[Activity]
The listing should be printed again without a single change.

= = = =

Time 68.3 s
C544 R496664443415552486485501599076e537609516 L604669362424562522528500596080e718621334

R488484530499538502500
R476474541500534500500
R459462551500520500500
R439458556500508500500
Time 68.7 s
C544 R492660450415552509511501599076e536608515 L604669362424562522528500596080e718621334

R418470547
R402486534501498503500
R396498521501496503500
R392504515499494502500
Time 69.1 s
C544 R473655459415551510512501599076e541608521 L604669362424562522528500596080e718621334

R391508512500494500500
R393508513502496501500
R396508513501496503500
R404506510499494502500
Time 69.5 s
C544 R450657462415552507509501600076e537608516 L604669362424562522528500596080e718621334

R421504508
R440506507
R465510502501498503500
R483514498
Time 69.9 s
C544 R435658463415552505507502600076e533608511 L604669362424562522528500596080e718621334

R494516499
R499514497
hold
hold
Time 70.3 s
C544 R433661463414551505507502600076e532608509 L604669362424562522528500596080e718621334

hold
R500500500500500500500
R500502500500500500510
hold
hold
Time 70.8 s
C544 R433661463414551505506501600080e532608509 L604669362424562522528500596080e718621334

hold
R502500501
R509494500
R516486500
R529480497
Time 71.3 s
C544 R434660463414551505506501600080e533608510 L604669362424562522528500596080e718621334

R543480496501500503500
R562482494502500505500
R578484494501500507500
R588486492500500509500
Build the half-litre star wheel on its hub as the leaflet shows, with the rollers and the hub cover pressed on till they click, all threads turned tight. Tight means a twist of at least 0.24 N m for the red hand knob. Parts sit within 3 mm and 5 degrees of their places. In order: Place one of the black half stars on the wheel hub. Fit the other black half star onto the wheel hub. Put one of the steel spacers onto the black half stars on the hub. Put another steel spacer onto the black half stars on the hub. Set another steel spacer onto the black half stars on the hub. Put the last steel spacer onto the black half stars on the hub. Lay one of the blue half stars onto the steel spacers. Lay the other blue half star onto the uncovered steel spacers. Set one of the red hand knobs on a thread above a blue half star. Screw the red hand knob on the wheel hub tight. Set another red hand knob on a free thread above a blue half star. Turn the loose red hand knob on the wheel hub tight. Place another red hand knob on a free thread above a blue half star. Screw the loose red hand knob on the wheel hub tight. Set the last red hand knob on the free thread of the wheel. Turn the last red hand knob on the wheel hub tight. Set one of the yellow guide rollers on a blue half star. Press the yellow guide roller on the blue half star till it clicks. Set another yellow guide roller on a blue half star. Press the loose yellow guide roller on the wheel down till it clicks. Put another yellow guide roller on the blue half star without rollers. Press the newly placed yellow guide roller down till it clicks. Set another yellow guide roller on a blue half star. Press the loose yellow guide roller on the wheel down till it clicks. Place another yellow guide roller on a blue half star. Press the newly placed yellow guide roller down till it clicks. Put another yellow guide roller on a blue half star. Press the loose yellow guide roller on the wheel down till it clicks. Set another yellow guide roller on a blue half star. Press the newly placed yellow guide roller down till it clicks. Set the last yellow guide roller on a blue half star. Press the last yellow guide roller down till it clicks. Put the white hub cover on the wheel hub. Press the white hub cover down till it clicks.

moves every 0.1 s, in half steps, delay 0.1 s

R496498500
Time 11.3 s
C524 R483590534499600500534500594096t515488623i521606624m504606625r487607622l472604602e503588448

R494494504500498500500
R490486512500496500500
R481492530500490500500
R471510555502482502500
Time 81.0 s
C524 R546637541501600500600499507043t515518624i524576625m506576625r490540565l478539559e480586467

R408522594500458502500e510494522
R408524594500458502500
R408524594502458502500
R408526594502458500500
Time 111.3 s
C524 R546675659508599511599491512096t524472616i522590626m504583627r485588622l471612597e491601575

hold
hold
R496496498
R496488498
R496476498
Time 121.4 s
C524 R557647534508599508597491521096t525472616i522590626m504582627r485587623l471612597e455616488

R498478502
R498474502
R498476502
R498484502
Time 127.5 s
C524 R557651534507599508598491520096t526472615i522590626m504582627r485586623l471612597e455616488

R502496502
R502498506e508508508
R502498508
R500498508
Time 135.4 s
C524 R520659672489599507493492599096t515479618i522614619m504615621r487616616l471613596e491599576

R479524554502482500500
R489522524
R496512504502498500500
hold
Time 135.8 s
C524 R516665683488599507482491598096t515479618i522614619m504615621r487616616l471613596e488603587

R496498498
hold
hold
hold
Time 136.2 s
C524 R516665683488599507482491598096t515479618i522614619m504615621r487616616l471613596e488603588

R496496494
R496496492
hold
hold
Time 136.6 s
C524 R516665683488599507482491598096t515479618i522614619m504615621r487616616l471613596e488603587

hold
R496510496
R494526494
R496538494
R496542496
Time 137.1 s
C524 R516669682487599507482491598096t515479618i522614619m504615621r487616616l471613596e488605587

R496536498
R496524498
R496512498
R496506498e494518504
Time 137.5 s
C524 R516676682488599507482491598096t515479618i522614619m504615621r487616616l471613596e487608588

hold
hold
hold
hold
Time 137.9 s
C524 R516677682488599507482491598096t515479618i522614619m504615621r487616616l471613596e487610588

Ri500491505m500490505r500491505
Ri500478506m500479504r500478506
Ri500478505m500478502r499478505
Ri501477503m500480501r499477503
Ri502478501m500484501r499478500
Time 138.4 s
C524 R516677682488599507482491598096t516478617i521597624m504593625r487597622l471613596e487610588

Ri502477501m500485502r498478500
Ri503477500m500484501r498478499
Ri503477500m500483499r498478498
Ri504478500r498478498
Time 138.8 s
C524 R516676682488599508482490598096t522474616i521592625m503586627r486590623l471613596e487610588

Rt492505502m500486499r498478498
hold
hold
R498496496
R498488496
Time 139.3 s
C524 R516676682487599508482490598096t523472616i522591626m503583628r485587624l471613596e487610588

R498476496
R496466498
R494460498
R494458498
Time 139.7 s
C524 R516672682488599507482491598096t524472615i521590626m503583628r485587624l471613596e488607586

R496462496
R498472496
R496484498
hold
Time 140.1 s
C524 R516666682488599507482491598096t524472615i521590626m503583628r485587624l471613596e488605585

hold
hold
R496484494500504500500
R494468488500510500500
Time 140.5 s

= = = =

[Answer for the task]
Time 68.3 s
C544 R496664443415552486485501599076e537609516 L604669362424562522528500596080e718621334

R488484530499538502500
R476474541500534500500
R459462551500520500500
R439458556500508500500
Time 68.7 s
C544 R492660450415552509511501599076e536608515 L604669362424562522528500596080e718621334

R418470547
R402486534501498503500
R396498521501496503500
R392504515499494502500
Time 69.1 s
C544 R473655459415551510512501599076e541608521 L604669362424562522528500596080e718621334

R391508512500494500500
R393508513502496501500
R396508513501496503500
R404506510499494502500
Time 69.5 s
C544 R450657462415552507509501600076e537608516 L604669362424562522528500596080e718621334

R421504508
R440506507
R465510502501498503500
R483514498
Time 69.9 s
C544 R435658463415552505507502600076e533608511 L604669362424562522528500596080e718621334

R494516499
R499514497
hold
hold
Time 70.3 s
C544 R433661463414551505507502600076e532608509 L604669362424562522528500596080e718621334

hold
R500500500500500500500
R500502500500500500510
hold
hold
Time 70.8 s
C544 R433661463414551505506501600080e532608509 L604669362424562522528500596080e718621334

hold
R502500501
R509494500
R516486500
R529480497
Time 71.3 s
C544 R434660463414551505506501600080e533608510 L604669362424562522528500596080e718621334

R543480496501500503500
R562482494502500505500
R578484494501500507500
R588486492500500509500
Build the half-litre star wheel on its hub as the leaflet shows, with the rollers and the hub cover pressed on till they click, all threads turned tight. Tight means a twist of at least 0.24 N m for the red hand knob. Parts sit within 3 mm and 5 degrees of their places. In order: Place one of the black half stars on the wheel hub. Fit the other black half star onto the wheel hub. Put one of the steel spacers onto the black half stars on the hub. Put another steel spacer onto the black half stars on the hub. Set another steel spacer onto the black half stars on the hub. Put the last steel spacer onto the black half stars on the hub. Lay one of the blue half stars onto the steel spacers. Lay the other blue half star onto the uncovered steel spacers. Set one of the red hand knobs on a thread above a blue half star. Screw the red hand knob on the wheel hub tight. Set another red hand knob on a free thread above a blue half star. Turn the loose red hand knob on the wheel hub tight. Place another red hand knob on a free thread above a blue half star. Screw the loose red hand knob on the wheel hub tight. Set the last red hand knob on the free thread of the wheel. Turn the last red hand knob on the wheel hub tight. Set one of the yellow guide rollers on a blue half star. Press the yellow guide roller on the blue half star till it clicks. Set another yellow guide roller on a blue half star. Press the loose yellow guide roller on the wheel down till it clicks. Put another yellow guide roller on the blue half star without rollers. Press the newly placed yellow guide roller down till it clicks. Set another yellow guide roller on a blue half star. Press the loose yellow guide roller on the wheel down till it clicks. Place another yellow guide roller on a blue half star. Press the newly placed yellow guide roller down till it clicks. Put another yellow guide roller on a blue half star. Press the loose yellow guide roller on the wheel down till it clicks. Set another yellow guide roller on a blue half star. Press the newly placed yellow guide roller down till it clicks. Set the last yellow guide roller on a blue half star. Press the last yellow guide roller down till it clicks. Put the white hub cover on the wheel hub. Press the white hub cover down till it clicks.

moves every 0.1 s, in half steps, delay 0.1 s

R496498500
Time 11.3 s
C524 R483590534499600500534500594096t515488623i521606624m504606625r487607622l472604602e503588448

R494494504500498500500
R490486512500496500500
R481492530500490500500
R471510555502482502500
Time 81.0 s
C524 R546637541501600500600499507043t515518624i524576625m506576625r490540565l478539559e480586467

R408522594500458502500e510494522
R408524594500458502500
R408524594502458502500
R408526594502458500500
Time 111.3 s
C524 R546675659508599511599491512096t524472616i522590626m504583627r485588622l471612597e491601575

hold
hold
R496496498
R496488498
R496476498
Time 121.4 s
C524 R557647534508599508597491521096t525472616i522590626m504582627r485587623l471612597e455616488

R498478502
R498474502
R498476502
R498484502
Time 127.5 s
C524 R557651534507599508598491520096t526472615i522590626m504582627r485586623l471612597e455616488

R502496502
R502498506e508508508
R502498508
R500498508
Time 135.4 s
C524 R520659672489599507493492599096t515479618i522614619m504615621r487616616l471613596e491599576

R479524554502482500500
R489522524
R496512504502498500500
hold
Time 135.8 s
C524 R516665683488599507482491598096t515479618i522614619m504615621r487616616l471613596e488603587

R496498498
hold
hold
hold
Time 136.2 s
C524 R516665683488599507482491598096t515479618i522614619m504615621r487616616l471613596e488603588

R496496494
R496496492
hold
hold
Time 136.6 s
C524 R516665683488599507482491598096t515479618i522614619m504615621r487616616l471613596e488603587

hold
R496510496
R494526494
R496538494
R496542496
Time 137.1 s
C524 R516669682487599507482491598096t515479618i522614619m504615621r487616616l471613596e488605587

R496536498
R496524498
R496512498
R496506498e494518504
Time 137.5 s
C524 R516676682488599507482491598096t515479618i522614619m504615621r487616616l471613596e487608588

hold
hold
hold
hold
Time 137.9 s
C524 R516677682488599507482491598096t515479618i522614619m504615621r487616616l471613596e487610588

Ri500491505m500490505r500491505
Ri500478506m500479504r500478506
Ri500478505m500478502r499478505
Ri501477503m500480501r499477503
Ri502478501m500484501r499478500
Time 138.4 s
C524 R516677682488599507482491598096t516478617i521597624m504593625r487597622l471613596e487610588

Ri502477501m500485502r498478500
Ri503477500m500484501r498478499
Ri503477500m500483499r498478498
Ri504478500r498478498
Time 138.8 s
C524 R516676682488599508482490598096t522474616i521592625m503586627r486590623l471613596e487610588

Rt492505502m500486499r498478498
hold
hold
R498496496
R498488496
Time 139.3 s
C524 R516676682487599508482490598096t523472616i522591626m503583628r485587624l471613596e487610588

R498476496
R496466498
R494460498
R494458498
Time 139.7 s
C524 R516672682488599507482491598096t524472615i521590626m503583628r485587624l471613596e488607586

R496462496
R498472496
R496484498
hold
Time 140.1 s
C524 R516666682488599507482491598096t524472615i521590626m503583628r485587624l471613596e488605585

hold
hold
R496484494500504500500
R494468488500510500500
Time 140.5 s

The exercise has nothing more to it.